KH, a law unto itself for years, tried to assert itself. Its operational commander, Abu Fadak, pulled together a force of around 150 fighters in nearly thirty armored pickup trucks, drove to the prime minister’s residence and demanded the suspects be released to his custody. Prime Minister Mustafa Kadhimi declined to do so. However, rather than handing them over to the US forces, as perhaps Abu Fadak had feared, he placed them under the custody of the Security Directorate of the PMF (the Popular Mobilization Forces). At first glance this might have appeared a somewhat equivocal move, since the directorate is led by a KH commander, Abu Zainab al-Lami. But Kadhimi had already taken steps to ensure a new level of of control over the PMF, and he retained the whip hand.
The PMF (also known as the Hashed Al Shaabi), is a 100,000 strong force of mainly Iraqi Shiite paramilitaries backed and trained by Iran. It was set up originally to help Iraqi government forces fight ISIS. Later it was nominally integrated into the state security forces, although many groups remained more or less independent and were in no sense under government control.
On June 3 the head of the PMF, Faleh al-Fayadh, announced that all Iraqi paramilitary groups were to shut down their offices. The many disparate and independent groups were to be merged into the main organization, which would be subject to new directives as to its future role and function. He also announced a “ban of all non-military actions that lie outside the Hashed’s objectives, especially as the Hashed is considered to be an official entity of the state’s security apparatus”.
Kadhimi’s strong-arm tactics against KH have been described as “the strongest state action against Iran-backed paramilitaries in years.” Kadhimi had already announced that he intended to crack down on militia groups which target US installations. Before becoming prime minister in May, Kadhimi had been Iraq’s intelligence chief for a good few years –and it was Iraqi intelligence that generated the evidence needed to secure a search and arrest warrant for the raid. This is the first time that, based on intelligence, the Iraqi government has succeeded in foiling a terrorist attack within the country. It seems to indicate that Kadhimi intends to follow through on his tough talk.
The suspects have been charged under Iraq’s counterterrorism statutes. If Kadhimi manages to hold his course, and the Iraqi government can succeed in prosecuting them, it would be a formal recognition that anti-US violence is a terrorist offense against the Iraqi state. So far, despite numerous rocket attacks that have wounded and killed Americans and Iraqis, not a single KH fighter has been indicted for anti-US terrorist acts.
These recent events could be interpreted in more than one way. Kadhimi’s foremost objective might be to restore law and order to his chaotic country, and put an end to the unruly and uncontrolled gangs that have run riot ever since the fall of Saddam Hussein.

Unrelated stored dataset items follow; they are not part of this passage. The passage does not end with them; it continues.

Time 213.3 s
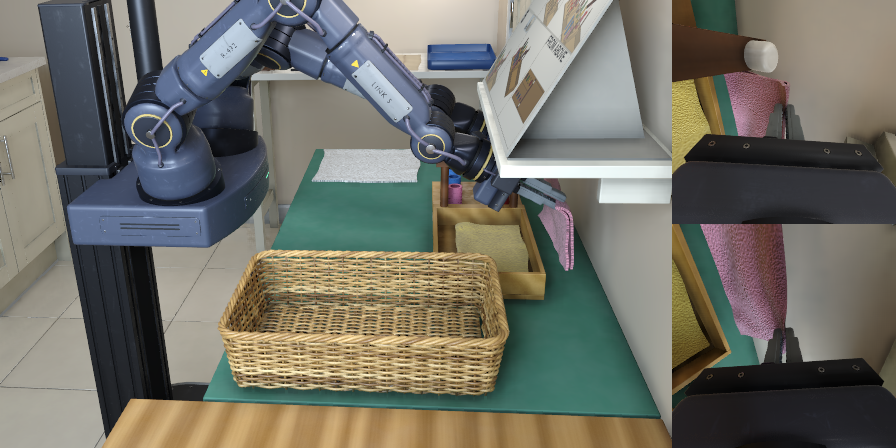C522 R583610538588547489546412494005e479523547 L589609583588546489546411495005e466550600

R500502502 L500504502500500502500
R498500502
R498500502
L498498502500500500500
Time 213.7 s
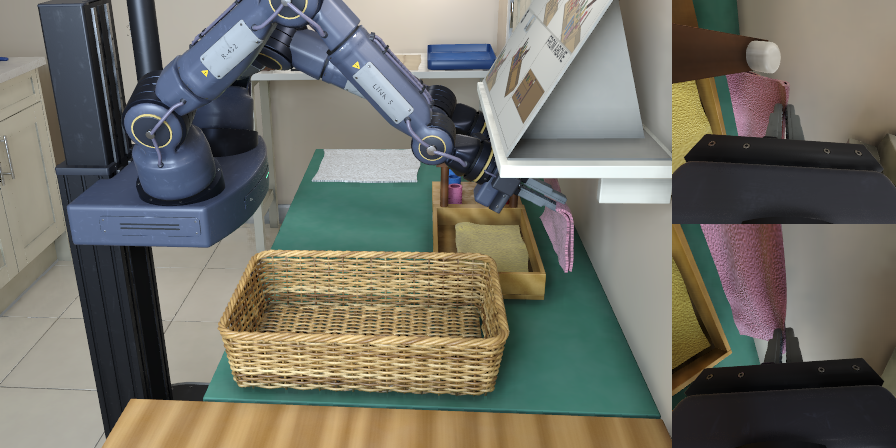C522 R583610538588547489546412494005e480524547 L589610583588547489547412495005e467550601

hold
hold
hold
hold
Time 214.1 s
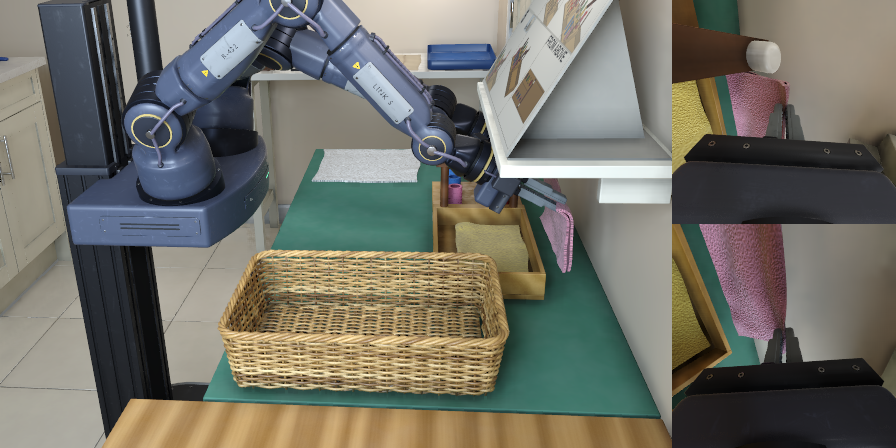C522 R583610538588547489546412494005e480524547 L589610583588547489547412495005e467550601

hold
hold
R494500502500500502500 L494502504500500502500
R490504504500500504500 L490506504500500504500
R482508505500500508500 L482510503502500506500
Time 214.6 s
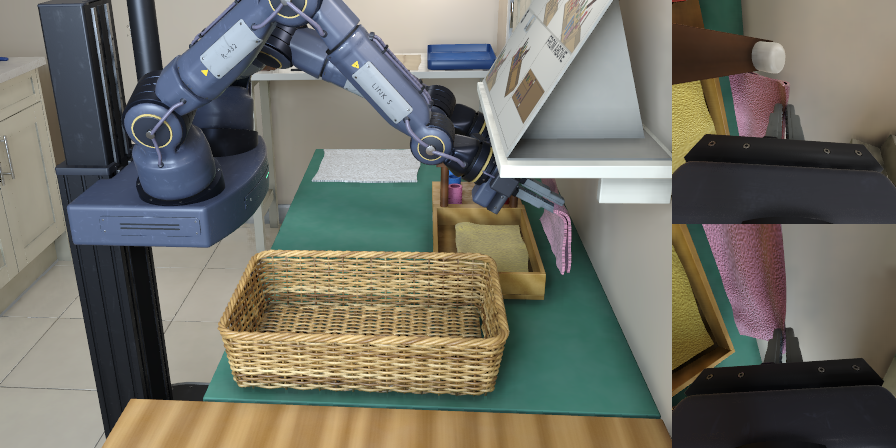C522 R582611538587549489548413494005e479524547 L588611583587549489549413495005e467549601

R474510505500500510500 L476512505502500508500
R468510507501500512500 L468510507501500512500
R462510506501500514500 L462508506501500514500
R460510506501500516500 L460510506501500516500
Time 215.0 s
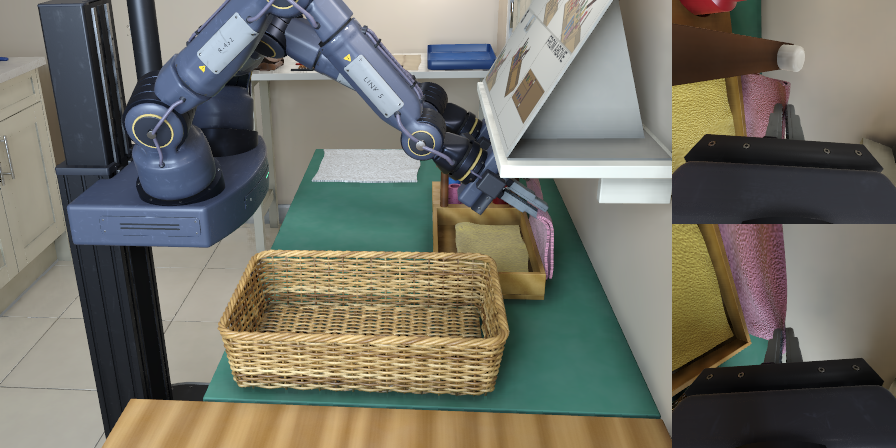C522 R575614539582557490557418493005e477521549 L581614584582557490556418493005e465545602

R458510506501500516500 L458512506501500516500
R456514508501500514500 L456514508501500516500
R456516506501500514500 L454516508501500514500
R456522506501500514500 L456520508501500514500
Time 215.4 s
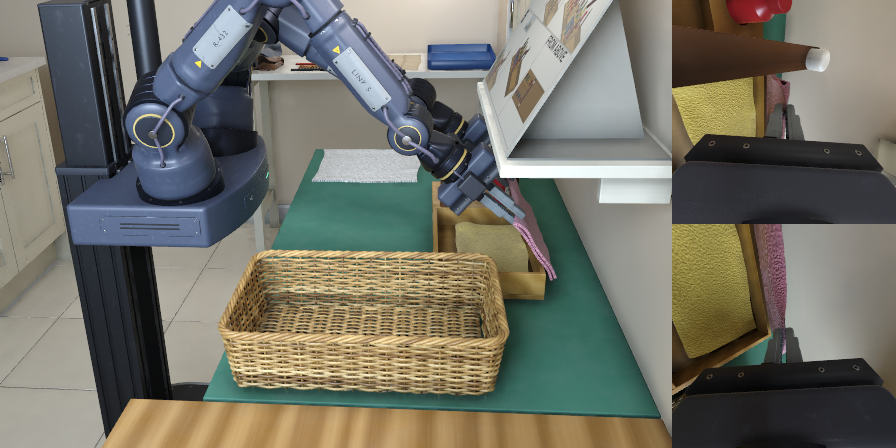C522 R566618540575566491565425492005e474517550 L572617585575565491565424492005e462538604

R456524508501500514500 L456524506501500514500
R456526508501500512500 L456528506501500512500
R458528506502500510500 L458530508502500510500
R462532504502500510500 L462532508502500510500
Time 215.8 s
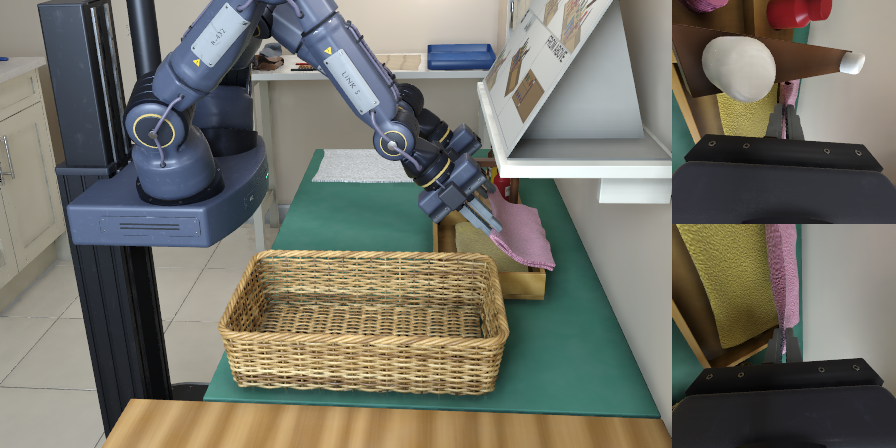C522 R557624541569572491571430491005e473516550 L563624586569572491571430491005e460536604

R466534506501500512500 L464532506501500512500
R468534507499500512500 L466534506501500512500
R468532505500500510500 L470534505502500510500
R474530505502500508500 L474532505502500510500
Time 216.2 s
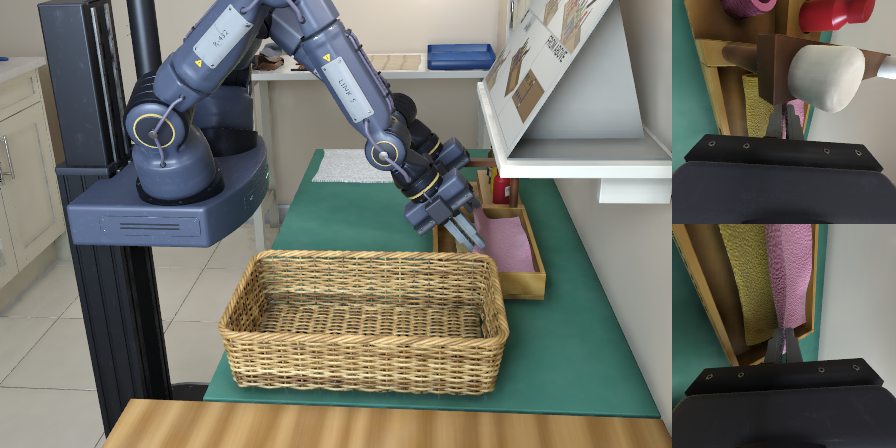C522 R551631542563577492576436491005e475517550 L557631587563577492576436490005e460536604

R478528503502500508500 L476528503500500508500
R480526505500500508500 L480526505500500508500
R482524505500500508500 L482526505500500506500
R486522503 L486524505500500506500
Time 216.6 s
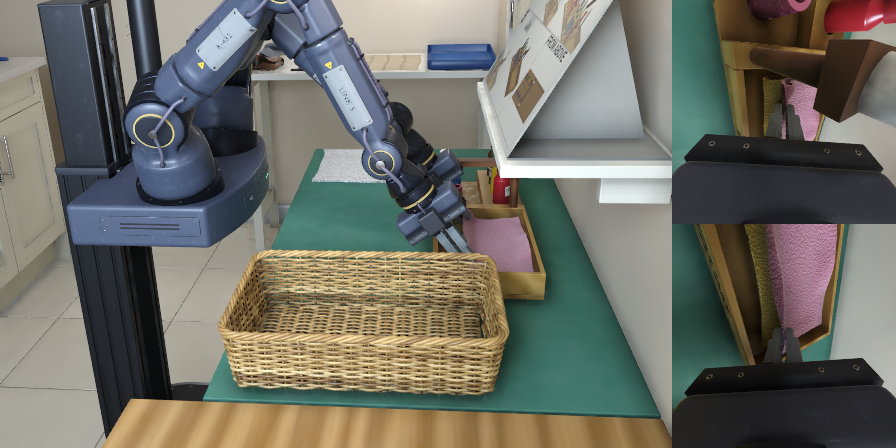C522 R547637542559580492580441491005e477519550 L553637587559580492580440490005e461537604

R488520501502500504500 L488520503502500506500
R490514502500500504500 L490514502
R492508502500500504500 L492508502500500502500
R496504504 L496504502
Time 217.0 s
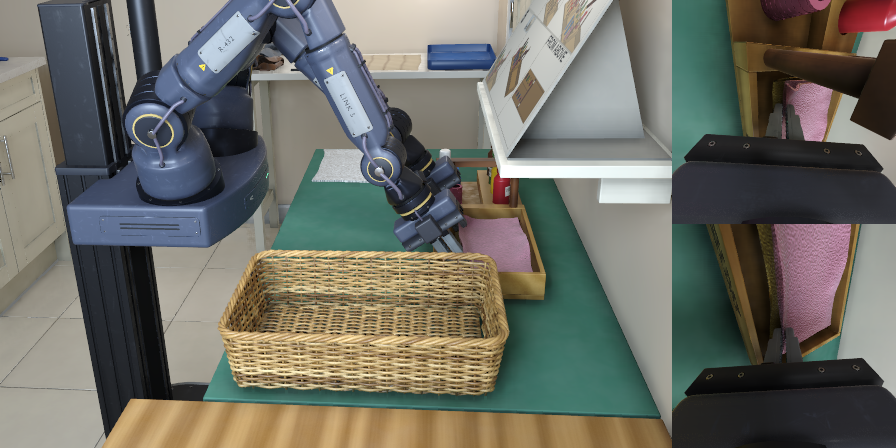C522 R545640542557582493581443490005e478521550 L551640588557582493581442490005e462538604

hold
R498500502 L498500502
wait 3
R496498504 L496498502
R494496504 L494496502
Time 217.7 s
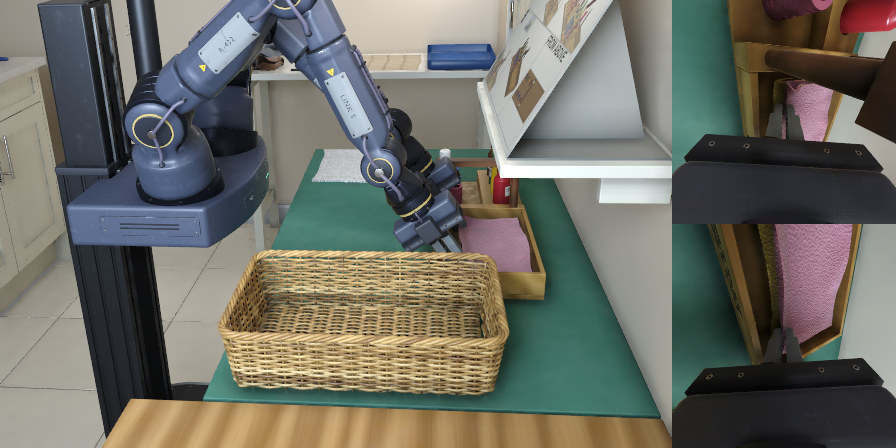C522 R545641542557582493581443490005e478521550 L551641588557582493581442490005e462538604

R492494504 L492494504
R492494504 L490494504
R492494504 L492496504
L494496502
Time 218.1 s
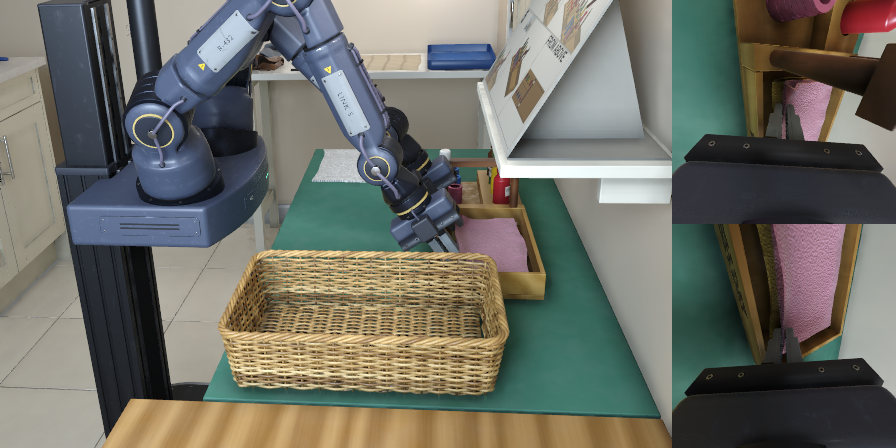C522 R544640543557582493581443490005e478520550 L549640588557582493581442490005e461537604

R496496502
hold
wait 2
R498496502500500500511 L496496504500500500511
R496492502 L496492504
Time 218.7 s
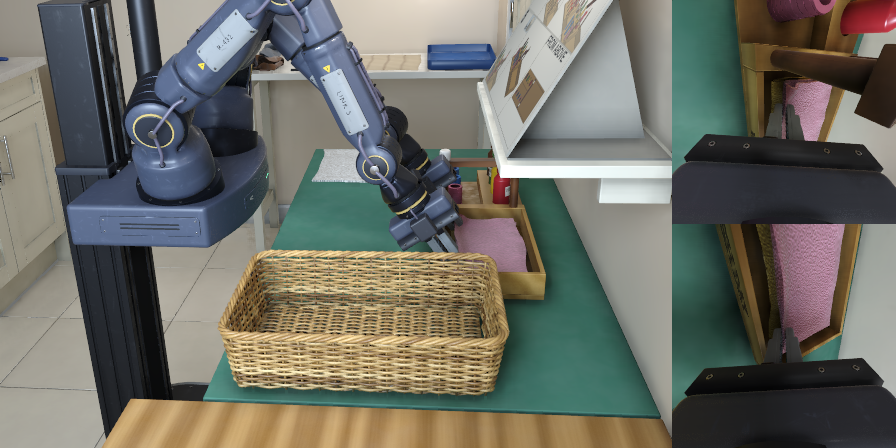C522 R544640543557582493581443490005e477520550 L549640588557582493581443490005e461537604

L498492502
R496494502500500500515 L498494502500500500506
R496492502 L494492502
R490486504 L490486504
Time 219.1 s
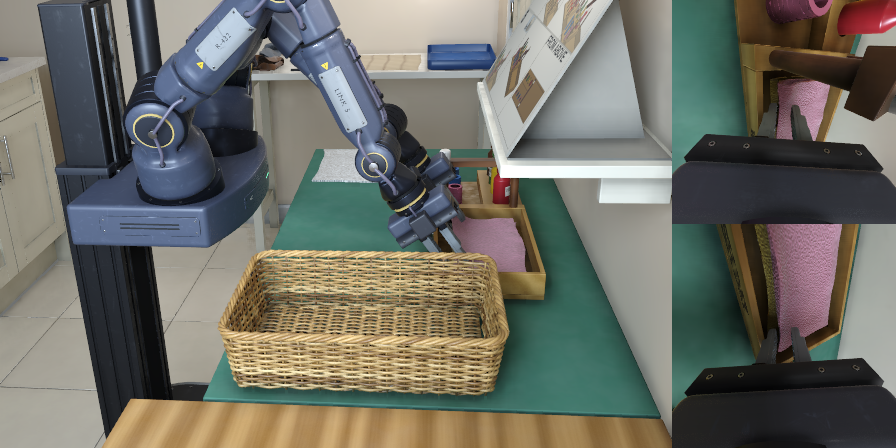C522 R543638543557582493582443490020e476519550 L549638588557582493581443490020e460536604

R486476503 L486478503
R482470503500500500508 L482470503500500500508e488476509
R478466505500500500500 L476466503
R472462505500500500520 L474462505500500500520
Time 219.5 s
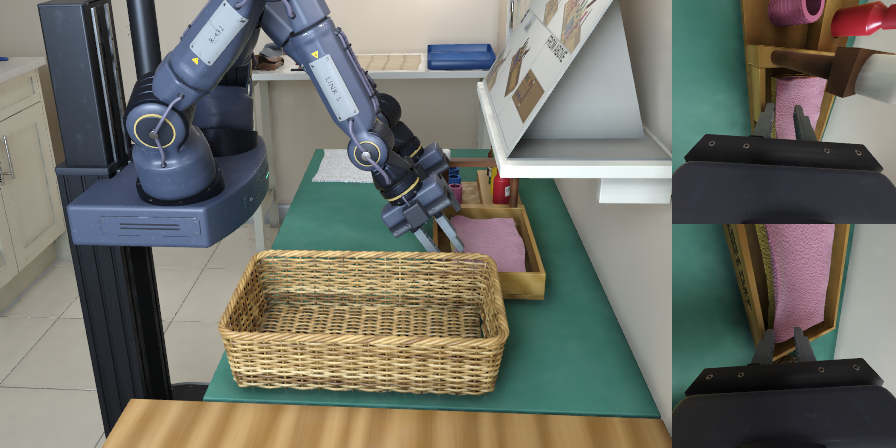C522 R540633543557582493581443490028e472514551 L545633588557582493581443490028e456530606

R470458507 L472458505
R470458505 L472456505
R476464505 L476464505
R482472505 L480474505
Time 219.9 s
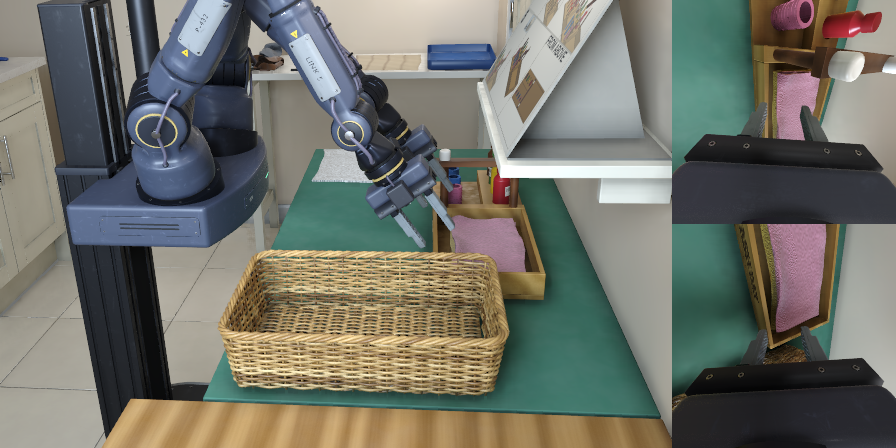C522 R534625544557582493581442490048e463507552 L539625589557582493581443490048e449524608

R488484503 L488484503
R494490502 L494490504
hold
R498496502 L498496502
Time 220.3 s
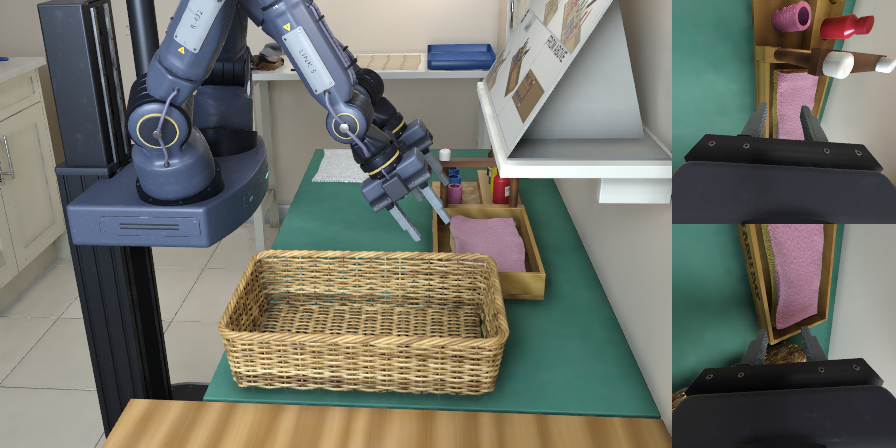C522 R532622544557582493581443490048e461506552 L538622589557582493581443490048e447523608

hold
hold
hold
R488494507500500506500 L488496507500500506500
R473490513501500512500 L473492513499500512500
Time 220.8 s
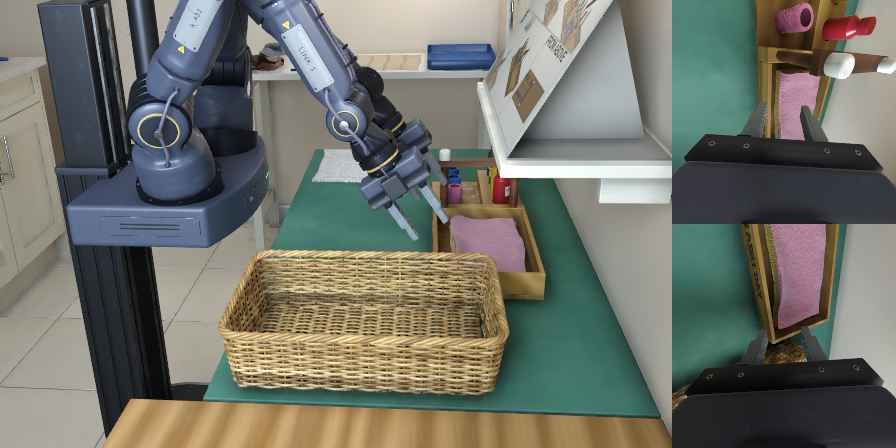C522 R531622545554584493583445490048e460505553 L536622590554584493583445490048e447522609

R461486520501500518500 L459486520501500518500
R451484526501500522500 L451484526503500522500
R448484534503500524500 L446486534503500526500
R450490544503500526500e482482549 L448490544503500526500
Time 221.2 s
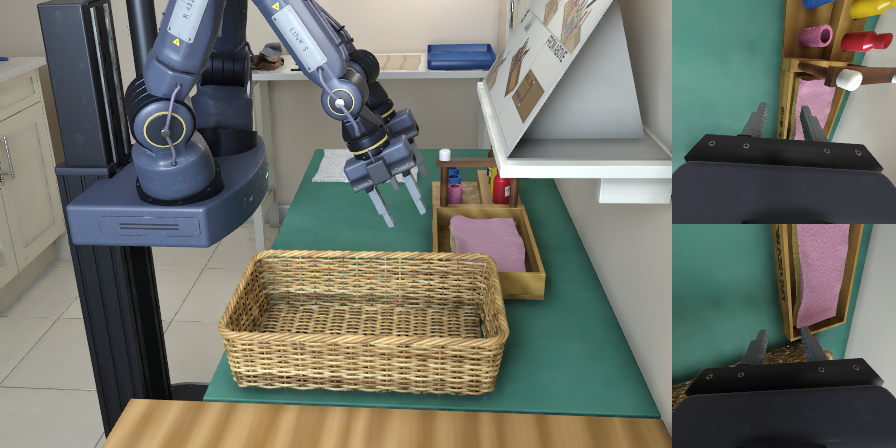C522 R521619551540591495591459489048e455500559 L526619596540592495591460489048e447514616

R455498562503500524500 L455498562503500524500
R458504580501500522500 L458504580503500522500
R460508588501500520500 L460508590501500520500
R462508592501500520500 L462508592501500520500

Alternatively, we might be witnessing the first steps in a longer-term plan aimed at loosening the relentless grip that Iran has managed to exert over Iraq, and releasing his country from the danger of becoming an Iranian vassal state.
Clearly the Iranian-backed groups within Iraq fear the latter. A security spokesman for one such militia issued a statement on June 26, describing Kadhimi as an “American agent.” Abu Ali al-Askari, the security chief of KH, issued a dire warning, dubbing Kadhimi a “mutant”. “We are waiting for you to suffer from God’s torture, or by our hands.”
Al-Askari also accused Kadhimi of attempting to distance himself from the killing of the “two martyrs,” a reference to the January drone strike which killed Islamic Revolutionary Guards Corps (IRGC) commander Qassem Soleimani and deputy commander of the PMF, Abu Mahdi al-Mohandes.
There is no doubt that whichever outcome he is planning, and even more so if he is seeking both, Iraq’s new prime minister has a fight on his hands.